If no such object exists, the set should be "wrapped" using the
{@link Collections#synchronizedSet Collections.synchronizedSet}
method.  This is best done at creation time, to prevent accidental
unsynchronized access to the set: <pre>
     Set s = Collections.synchronizedSet(new HashSet(...));</pre>

HashSet類不是同步的,如果多個線程同時訪問這個集合,並且大於等於一個線程對集合進行修改,那麼必須要保證同步。
典型的實現方式是:通過同步一些對象(該集合中的元素都報錯在該對象中,例如同步HashSet集合中的map對象)。
如果這種對象不存在,又想同步集合,可以這樣寫:

Collections.synchronizedSet(new HashSet(...))
The iterators returned by this class's <tt> iterator</tt> method are
fail - fast</i> : if the set is modified at any time after the iterator is
created, in any way except through the iterator's own <tt> remove</tt>
method, the Iterator throws a {@link ConcurrentModificationException}.
Thus, in the face of concurrent modification, the iterator fails quickly
and cleanly, rather than risking arbitrary, non- deterministic behavior at
an undetermined time in the future.

Note that the fail - fast behavior of an iterator cannot be guaranteed
as it is, generally speaking, impossible to make any hard guarantees in the
presence of unsynchronized concurrent modification.  Fail- fast iterators
throw <tt>ConcurrentModificationException </tt> on a best- effort basis.
Therefore, it would be wrong to write a program that depended on this
exception for its correctness: <i> the fail- fast behavior of iterators
should be used only to detect bugs. </i>

通過集合的iterator方法可以返回迭代器。
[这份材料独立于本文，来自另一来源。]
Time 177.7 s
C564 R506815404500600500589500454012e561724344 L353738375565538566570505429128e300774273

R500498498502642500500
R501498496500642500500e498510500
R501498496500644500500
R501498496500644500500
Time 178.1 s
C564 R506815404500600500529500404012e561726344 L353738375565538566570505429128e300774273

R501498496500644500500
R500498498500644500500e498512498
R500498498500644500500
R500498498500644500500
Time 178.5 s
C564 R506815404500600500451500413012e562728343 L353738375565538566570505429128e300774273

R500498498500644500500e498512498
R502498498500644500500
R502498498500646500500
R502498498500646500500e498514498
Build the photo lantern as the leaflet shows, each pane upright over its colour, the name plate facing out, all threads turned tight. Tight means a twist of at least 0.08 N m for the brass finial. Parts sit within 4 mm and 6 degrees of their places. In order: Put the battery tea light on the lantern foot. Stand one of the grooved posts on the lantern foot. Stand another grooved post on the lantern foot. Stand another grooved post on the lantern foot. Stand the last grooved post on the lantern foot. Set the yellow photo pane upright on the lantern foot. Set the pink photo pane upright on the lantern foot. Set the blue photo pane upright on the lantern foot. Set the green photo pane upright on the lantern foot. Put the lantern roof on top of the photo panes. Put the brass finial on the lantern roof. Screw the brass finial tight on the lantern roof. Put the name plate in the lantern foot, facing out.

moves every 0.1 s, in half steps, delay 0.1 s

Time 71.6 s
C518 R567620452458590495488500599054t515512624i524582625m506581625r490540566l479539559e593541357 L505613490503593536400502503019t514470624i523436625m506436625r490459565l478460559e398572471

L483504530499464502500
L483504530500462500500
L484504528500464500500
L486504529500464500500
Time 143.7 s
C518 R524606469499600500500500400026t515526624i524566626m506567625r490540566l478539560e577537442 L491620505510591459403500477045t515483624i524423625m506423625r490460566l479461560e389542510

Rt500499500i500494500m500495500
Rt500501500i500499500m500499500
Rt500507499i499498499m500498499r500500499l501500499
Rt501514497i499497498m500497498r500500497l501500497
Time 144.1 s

這個迭代器實現了快速報錯。快速報錯(fail-fast):如果在生成迭代器後,集合被修改(除了迭代器remove方法),迭代器將拋出異常ConcurrentModificationException。
因此,在併發修改的情況下,迭代器會迅速失敗,而不會去等待。
注意,也不能保證在非併發修改的情況下,快速報錯不會被觸發,迭代器只能盡力而爲。
因此,不應該編寫一段依賴ConcurrentModificationException異常的程序。迭代器的快速報錯應該只用於檢測Bug.

二、快速報錯fail - fast的小例子

快速報錯,是指當有其他線程對一個容器(如ArrayList,HashMap)進行了結構性修改,另外一個線程在使用iterator進行迭代,那麼這個迭代線程會拋出併發修改的異常ConcurrentModificationException。
所謂結構性修改,是對原有容器的size造成影響的操作,如remove、add、clear操作等。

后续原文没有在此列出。